[EM] What are some simple methods that accomplish the following conditions?

[Kevin Venzke]

Hi Forest,

I had two ideas.

Idea 1:
1. If there is a CW using all rankings, elect the CW.
2. Otherwise flatten/discard all disapproved rankings.
3. Use any method that would elect C in scenario 2. (Approval, Bucklin, MinMax(WV).)

So scenario 1 has no CW. The disapproved C>A rankings are dropped. A wins any method.
In scenario 2 there is no CW but nothing is dropped, so use a method that picks C.
In both versions of scenario 3 there is a CW, B.

If step 3 is Approval then of course step 2 is unnecessary.

In place of step 1 you could find and apply the majority-strength solid coalitions (using all rankings)
to disqualify A, instead of acting based on B being a CW. I'm not sure if there's another elegant way
to identify the majority coalition.

Idea 2:
1. Using all rankings, find the strength of everyone's worst WV defeat. (A CW scores 0.)
2. Say that candidate X has a "double beatpath" to Y if X has a standard beatpath to Y regardless
of whether the disapproved rankings are counted. (I don't know if it needs to be the *same* beatpath,
but it shouldn't come into play with these scenarios.)
3. Disqualify from winning any candidate who is not in the Schwartz set calculated using double
beatpaths. In other words, for every candidate Y where there exists a candidate X such that X has a
double beatpath to Y and Y does not have a double beatpath to X, then Y is disqualified.
4. Elect the remaining candidate with the mildest WV defeat calculated earlier.

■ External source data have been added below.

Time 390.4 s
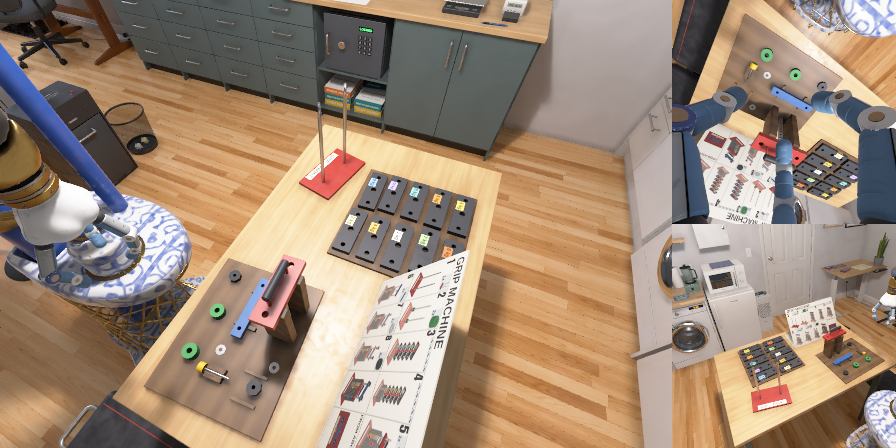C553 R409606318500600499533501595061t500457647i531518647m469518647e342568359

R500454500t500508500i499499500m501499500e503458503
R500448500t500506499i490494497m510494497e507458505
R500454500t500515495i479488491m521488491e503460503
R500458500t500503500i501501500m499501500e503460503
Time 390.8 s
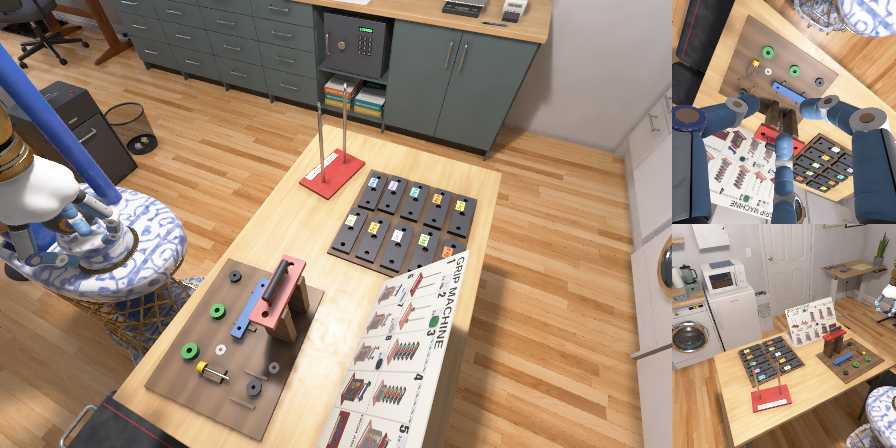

So in scenario 1, A always has a beatpath to the other candidates, no matter whether disapproved
rankings are counted. The other candidates only have a beatpath to A when the C>A win exists. So
A has a double beatpath to B and C, and they have no path back. This leaves A as the only candidate
not disqualified.

In scenario 2, the defeat scores from weakest to strongest are B>C, A>B, C>A. Every candidate has
a beatpath to every other candidate no matter whether the (nonexistent) disapproved rankings are
counted. So no candidate is disqualified. C has the best defeat score and wins.

In scenario 3, the first version: B has no losses. C's loss to B is weaker than both of A's losses. B
beats C pairwise no matter what, so B has a double beatpath to C. However C has no such beatpath
to A, nor has A one to B, nor has B one to A. The resulting Schwartz set disqualifies only C. (C needs
to return B's double beatpath but can't, and neither A nor B has a double beatpath to the other.)
Between A and B, B's score (as CW) is 0, so he wins.  

Scenario 3, second version: B again has no losses, and also has double beatpaths to both of A and
C, neither of whom have double beatpaths back. So A and C are disqualified and B wins.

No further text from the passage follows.